X = lucid.randn(64, 784, device="metal")
Y = lucid.randn(64, 10, device="metal")

for step in range(200):
    loss = F.mse_loss(model(X), Y)
    loss.eval()            # flush MLX lazy graph before backward

    optimizer.zero_grad()
    loss.backward()
    optimizer.step()

print(f"final loss: {loss.item():.4f}")

MLX lazy evaluation. MLX defers execution until a value is needed. Call .eval() on the loss after the forward pass to flush the accumulated GPU graph before backward(). Skipping this can cause unbounded graph growth and degraded performance.

🎚️ Mixed precision training

import lucid
import lucid.nn as nn
from lucid.amp import autocast, GradScaler

model = nn.Linear(512, 512).to("metal")
scaler = GradScaler()

with autocast():
    output = model(lucid.randn(32, 512, device="metal"))
    loss = output.sum()

scaler.scale(loss).backward()
scaler.step(optimizer)
scaler.update()

💾 Saving and loading checkpoints

lucid.save(model.state_dict(), "checkpoint.lucid")

new_model = nn.Linear(512, 512)
new_model.load_state_dict(lucid.load("checkpoint.lucid"))

State dicts follow the PyTorch v2 format: OrderedDict with a _metadata attribute carrying version information for checkpoint forward-compatibility.

🔩 Custom Metal kernel

For operations not covered by the built-in op set, Lucid exposes the Metal shader runtime directly:

from lucid.metal import run_kernel

result = run_kernel(
    source="""
    kernel void scale(device const float* x,
                      device float*       y,
                      uint   gid [[thread_position_in_grid]]) {
        y[gid] = x[gid] * 2.0f;
    }
    """,
    kernel_name="scale",
    inputs=[x],
    output_shape=x.shape,
    output_dtype=lucid.float32,
)

🗂️ Module Coverage

🔷 Top-level (`lucid.*`)

314 free functions across creation, math, reduction, shape, indexing, and type-casting. Dtype objects (lucid.float32, lucid.int64, …) and grad-control utilities (no_grad, enable_grad, set_grad_enabled) are exposed at Tier 1. Sub-packages (lucid.nn, lucid.optim, lucid.linalg, …) are loaded lazily.
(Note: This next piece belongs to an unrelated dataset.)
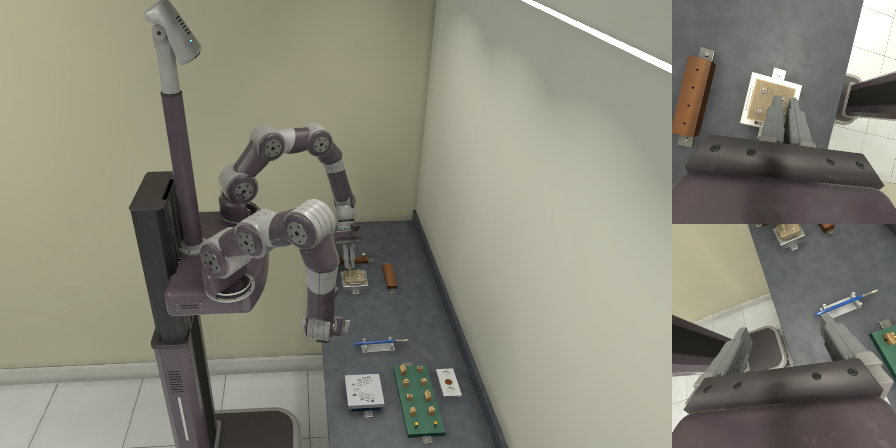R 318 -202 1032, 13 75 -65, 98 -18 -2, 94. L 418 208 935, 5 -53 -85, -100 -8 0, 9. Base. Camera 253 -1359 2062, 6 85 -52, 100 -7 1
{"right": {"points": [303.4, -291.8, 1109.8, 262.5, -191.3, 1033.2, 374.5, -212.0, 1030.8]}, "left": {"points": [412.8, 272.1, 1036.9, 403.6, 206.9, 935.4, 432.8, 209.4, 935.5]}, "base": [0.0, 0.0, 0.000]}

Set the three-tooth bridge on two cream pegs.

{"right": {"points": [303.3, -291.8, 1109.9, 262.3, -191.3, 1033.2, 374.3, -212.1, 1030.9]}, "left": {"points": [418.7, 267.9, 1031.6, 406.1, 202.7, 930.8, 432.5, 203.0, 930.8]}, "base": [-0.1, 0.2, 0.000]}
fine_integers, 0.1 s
🧱 Neural networks (`lucid.nn`)

Category	Modules
Linear	`Linear`, `Bilinear`, `LazyLinear`
Convolution	`Conv1d`, `Conv2d`, `Conv3d`, `ConvTranspose1d/2d/3d`, `LazyConv*`
Recurrent	`RNN`, `LSTM`, `GRU` (with `proj_size`, bidirectional, `PackedSequence`)
Normalization	`BatchNorm1d/2d/3d`, `LayerNorm`, `GroupNorm`, `InstanceNorm*`, `RMSNorm`
Attention	`MultiheadAttention`, `Transformer`, `TransformerEncoder/Decoder`
Pooling	`MaxPool1d/2d/3d`, `AvgPool1d/2d/3d`, `AdaptiveAvgPool`, `AdaptiveMaxPool`
Dropout	`Dropout`, `Dropout1d/2d/3d`, `AlphaDropout`, `FeatureAlphaDropout`
Sparse	`Embedding`, `EmbeddingBag`
Upsampling	`Upsample`, `PixelShuffle`
Padding	`ConstantPad1d/2d/3d`, `ZeroPad1d/2d/3d`, `ReflectionPad`, `ReplicationPad`
Flatten	`Flatten`, `Unflatten`
Container	`Sequential`, `ModuleList`, `ModuleDict`, `ParameterList`, `ParameterDict`
Activation	25+ functions incl. `ReLU`, `GELU`, `SiLU`, `Mish`, `Threshold`, `Hardswish`, `LogSigmoid`
Loss	`MSELoss`, `CrossEntropyLoss`, `BCELoss`, `NLLLoss`, `CTCLoss`, `HuberLoss`, and more
Fusion (new)	`FusedLinear` — fused kernel at inference, autograd at training

lucid.nn.functional provides 70+ stateless functions mirroring the module API. lucid.nn.init provides 26 initializer functions. lucid.nn.utils includes gradient clipping, weight norm, spectral norm, parametrize, prune, and RNN pack/unpack utilities.

🎯 Optimizers (`lucid.optim`)

13 optimizers: SGD, Adam, AdamW, Adamax, NAdam, RAdam, RMSprop, Adadelta, Adagrad, ASGD, LBFGS, SparseAdam, Rprop.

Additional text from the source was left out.